Keith Woodford makes the point that we have no immunity to Covid at all in NZ, so if we were to get it, we could end up worse off than other countries: https://www.interest.co.nz/rural-news/108646/covid-19-path-turning-corn…
Unlikely. The debt burden on New Zealand households is very high, if households had to survive on just their wages spending would collapse. Just holding rates and pausing LSAP/FLP should be sufficient to dissuade anyone of the notion that we have any we need to raise rates.

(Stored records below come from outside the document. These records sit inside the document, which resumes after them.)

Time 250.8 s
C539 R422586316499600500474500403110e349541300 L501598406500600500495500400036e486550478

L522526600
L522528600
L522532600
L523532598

The history of RBNZ should be sufficient evidence that having a low-side bias is a folley.
Unlikely. The gravy train is most of the NZ economy.
I think we'd have to see the $NZ smashed to an extraordinary extent before the RB would countenance raising rates by more than a few BPs.
We won't see any interest rate rises til bog-standard rump steak is over $55 a kilo.
These researchers at Capital Economics will need to ask the folks at the Bank of International Settlements in Basal, Switzerland, if they intend to allow the Central banks under their control to reverse rates.
The unclear (but sometimes extremely frank) speeches of the governor, Adrian Orr, have indicated that he has not got the levers of control in his hand.
And, to boot, he has stated in one of his moments of great frankness (back in 2018) that the NZ banking system would suffer to the point of crisis should the average Joe property speculator be discouraged from borrowing by higher rates and the consequence of a market in reverse.